Monday, June 1, 2009

The Weekly Strike-6/1-6/7

Good morning and welcome to the Weekly Strike, where we preview the week in politics. Congress is back in session, and President Obama gets ready to travel abroad, so let's get to it.

THE WHITE HOUSE: President Obama is forced to make a painful announcement this morning that General Motors has filed for Chapter 11 bankruptcy. As I said last night, the move isn't unexpected, but it's a painful blow to the President in the country. For a century now, the fate of GM has been notoriously linked to the fate of the U.S. economy. As part of the bankruptcy agreement, the government will give GM an additional $30 billion to help in restructuring. That will make the United States officially the majority owner in GM. The Canadian government, the UAW, and current bondholders will have the remaining stake in the company. The agreement calls for the closing over 12 to 20 factories, and will result in at least 21,000 people losing their jobs. The situation is lose-lose for Obama. He certainly does not want to be in the business of running an auto company. He is assuming all of the risk associated with GM, and will reap no rewards in the unlikely event that GM ends up turning a profit anytime soon. He'll also be chastised by Republicans, who have already called the bankruptcy deal, "government motors." If Republicans had their way, GM would have filed for bankruptcy in December, thousands of people would have already lost their jobs, and the ripple effect would be deeply felt across the economy. At least in this agreement, there is a structure in place to minimize losses and ensure at least minimal solvency for the next few months.

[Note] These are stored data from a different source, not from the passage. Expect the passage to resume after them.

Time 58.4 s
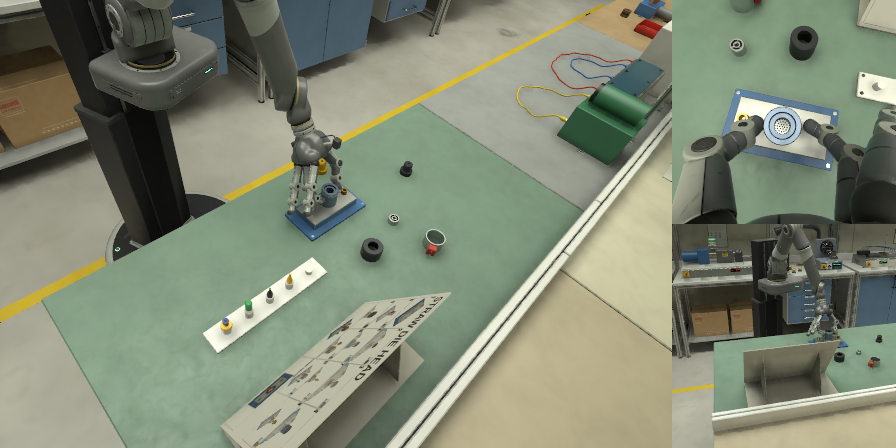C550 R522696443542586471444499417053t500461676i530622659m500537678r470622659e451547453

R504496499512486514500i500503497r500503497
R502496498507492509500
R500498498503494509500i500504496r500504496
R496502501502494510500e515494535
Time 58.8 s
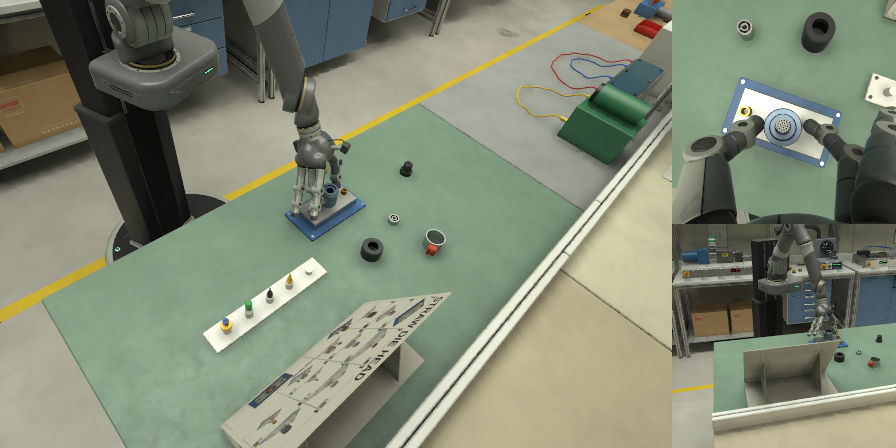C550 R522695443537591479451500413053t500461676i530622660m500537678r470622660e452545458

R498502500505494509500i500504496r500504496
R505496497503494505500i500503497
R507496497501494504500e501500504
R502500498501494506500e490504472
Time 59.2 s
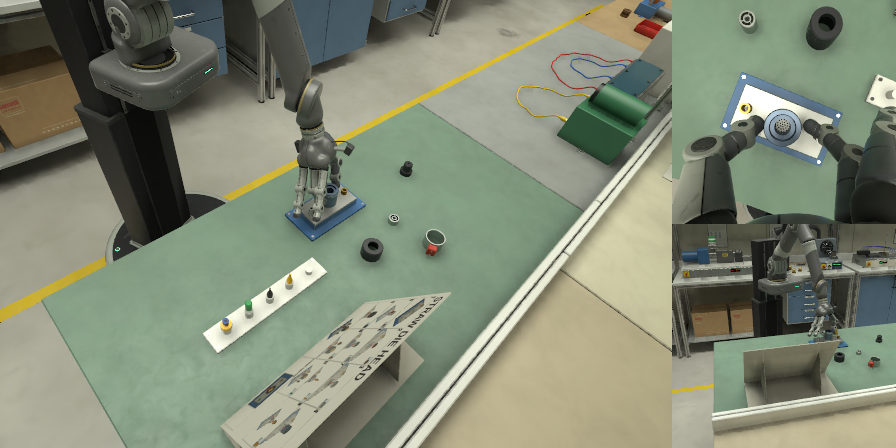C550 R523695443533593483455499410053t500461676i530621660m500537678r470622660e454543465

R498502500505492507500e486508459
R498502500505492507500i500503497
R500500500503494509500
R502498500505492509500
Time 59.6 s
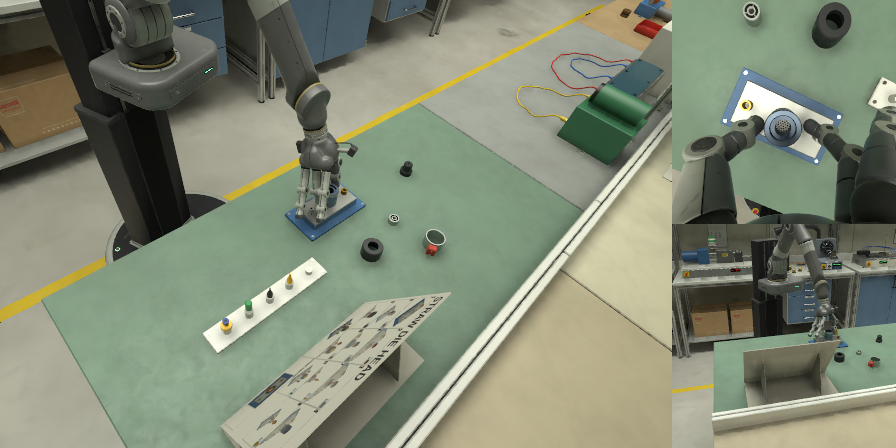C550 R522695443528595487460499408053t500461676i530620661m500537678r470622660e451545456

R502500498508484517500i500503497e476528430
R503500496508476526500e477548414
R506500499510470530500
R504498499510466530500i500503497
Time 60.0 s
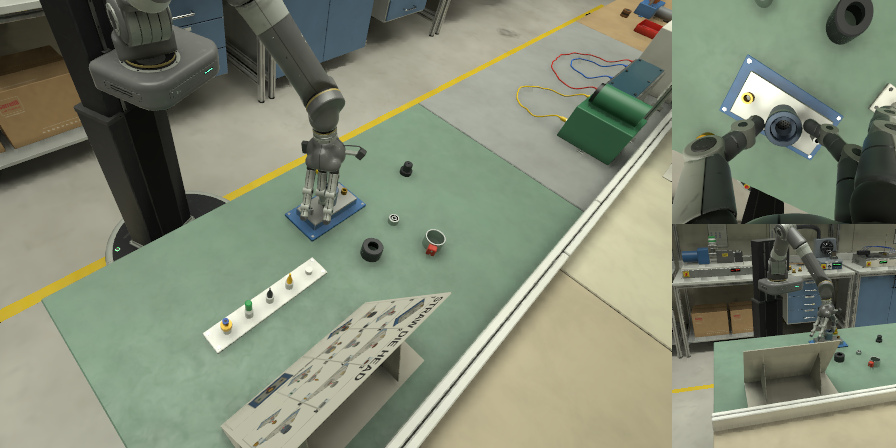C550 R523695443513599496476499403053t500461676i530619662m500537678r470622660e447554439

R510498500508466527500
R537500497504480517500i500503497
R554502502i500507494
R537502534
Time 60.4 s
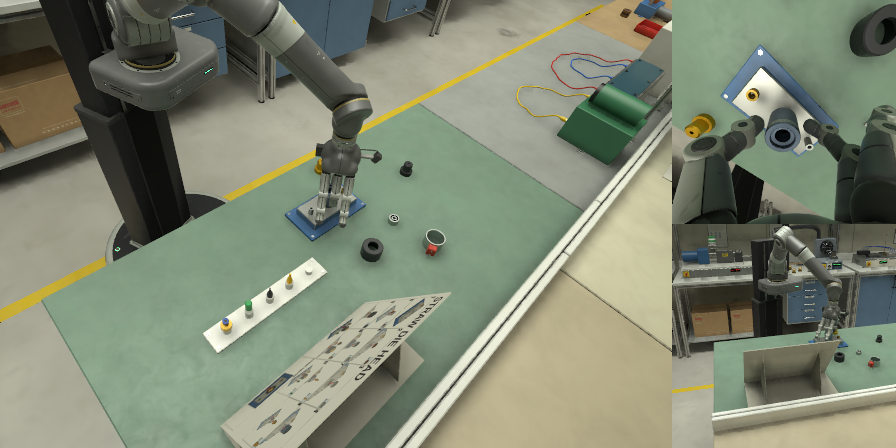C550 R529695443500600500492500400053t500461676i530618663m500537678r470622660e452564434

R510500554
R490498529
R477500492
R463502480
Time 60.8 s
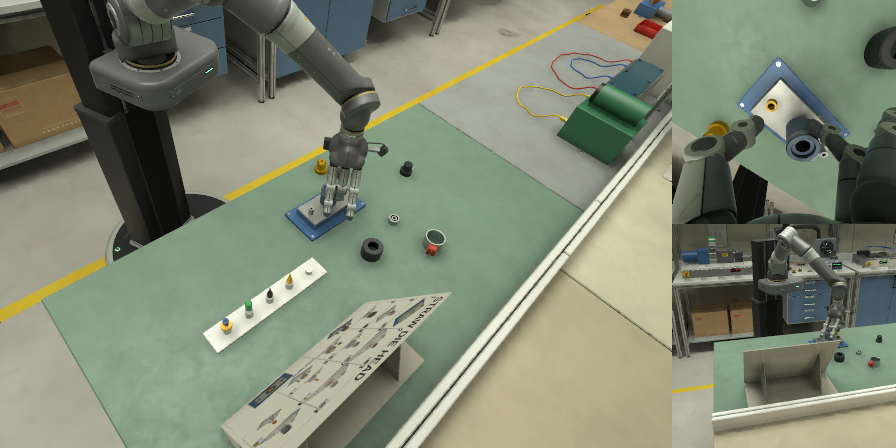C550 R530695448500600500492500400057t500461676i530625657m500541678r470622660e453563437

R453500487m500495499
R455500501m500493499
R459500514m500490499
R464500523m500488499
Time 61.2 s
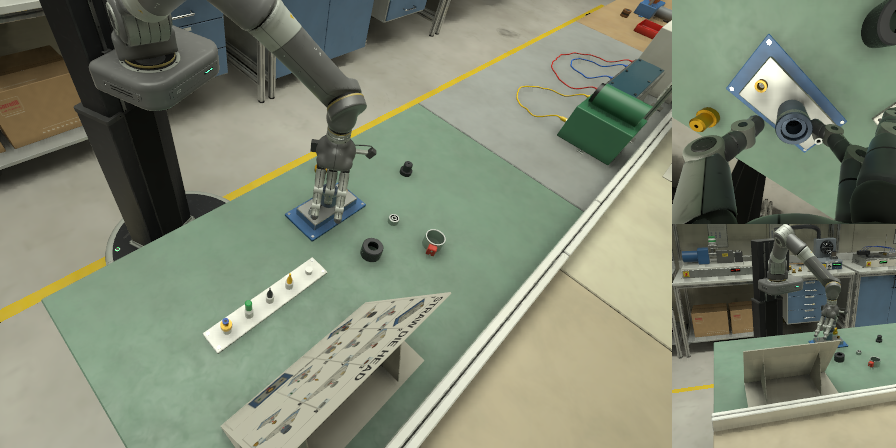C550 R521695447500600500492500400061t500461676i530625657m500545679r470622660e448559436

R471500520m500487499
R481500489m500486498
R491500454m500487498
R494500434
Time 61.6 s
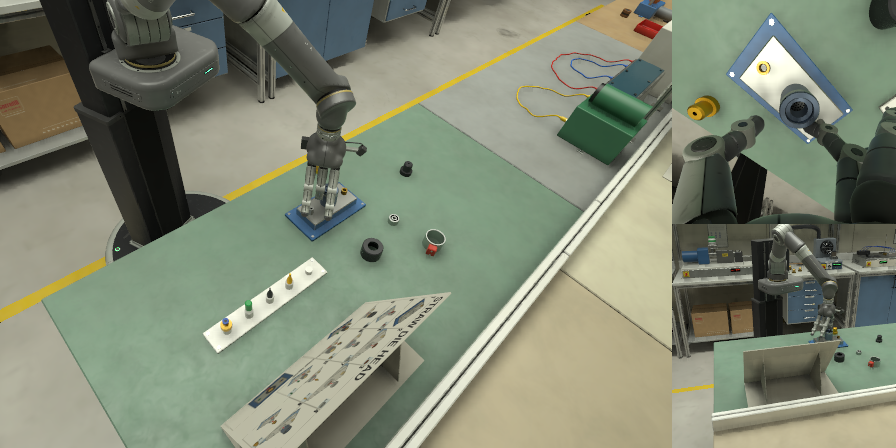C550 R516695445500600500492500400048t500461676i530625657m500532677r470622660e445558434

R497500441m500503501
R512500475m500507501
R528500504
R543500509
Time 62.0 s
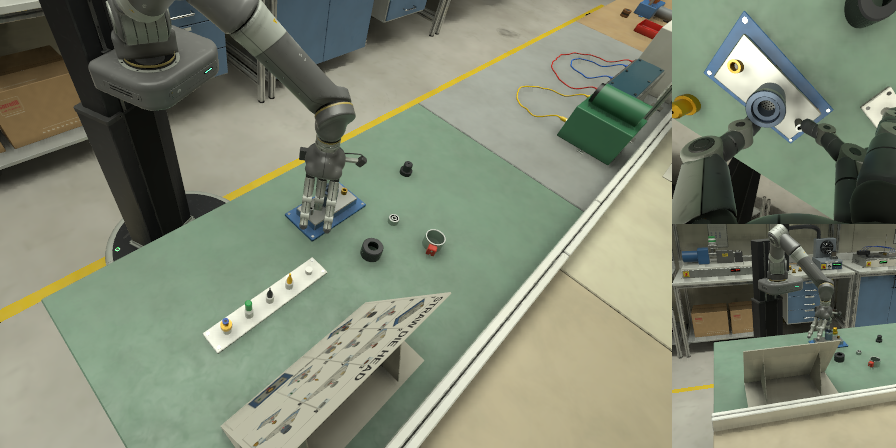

After today's announcement, the President packs his bag and heads to the Middle East for a crucial week-long trip. Tomorrow, the President travels to Riyadh, Saudi Arabia to meet with King Abdullah. I expect they'll talk about oil and other common security interests. The big event comes on Thursday, when President Obama delivers an address in Cairo, the capital of Egypt. This speech will fulfill the President's campaign promise to give a speech in a Muslim capital during his first six months in office. Quite honestly, this was one of the reasons I was so supportive of Obama during the primary season and general election campaign. He, more than anyone else, has the credibility to speak honestly and candidly to the Muslim world about what has gone on over the past 8 years, and what the U.S. and the Muslim world have to do to ensure lasting peace. There is a 100 percent chance that Obama will say something mildly critical of past U.S. behavior, and that Republicans will attack his patriotism. The Republican party is just so predictable. The President then travels to Dresden, Germany, to visit the Buchenwald Concentration Camp. I believe that is the camp that his uncle, Charles Payne, helped liberate as a member of Patton's army. On Saturday, the President goes to France to commemorate the 65th anniversary of D-Day.

CONGRESS: Congress is back in session for about a month. The big battles are mostly at the committee level right now. Senator Kennedy (D-MA) plans to bring up a comprehensive health care proposal to the Health, Education, Labor and Pensions committee in the next week. Senator Baucus (D-MT), chairman of the Finance committee, is working on his portion of the bill. I'll be interested to see whether the two can reconcile their ideological differences and come up with a cohesive product in the next week or so. The stars are really aligning for health reform right now, and the push will begin this month. The goal is for the Senate to pass its version of the bill before the August 7th recess.

The House returns to work tomorrow and will consider a bunch of suspension bills. On Wednesday and Thursday, the House will consider a slew of relatively minor bills. The first would recognize the Lumbee tribe of North Carolina as a federally-protected Indian tribe, and would prohibit them from participating in gaming activities. The next bill does the same thing for a bunch of tribes in Virginia, including the Chickahominy Indian Tribe, the Chickahominy Indian Tribe-Eastern Division, the Upper Mattaponi Tribe, the Rappahannock Tribe, Inc., the Monacan Indian Nation, and the Nansemond Indian Tribe. Third, the House takes up a bill authorizing spending for the Transportation Security Administration. They were supposed to take up the bill before this last recess, but never got to it. The bill includes policy changes, like the expansion of a program for bomb-sniffing dogs. Sweet. Finally, the House will take up a bill that will give federal employees four weeks of paid parental leave upon the birth or adoption of a new child. This is one of those bills that is so fundamental to protecting workers and their children. I wish we could extend it to ALL employees, even those in the private sector. I expect the usual stupid objections from Republicans saying that the plan will cost too much.

The Senate this week will take up a bill dealing with anti-trust issues in the railroad industry. They will also vote tomorrow on the nomination of Regina McCarthy to be an administrator at the Environmental Protection Agency.

Both chambers could possibly take up a conference report on the bill to fund wars in Iraq and Afghanistan, should House and Senate leaders agree to a final version by the end of the week.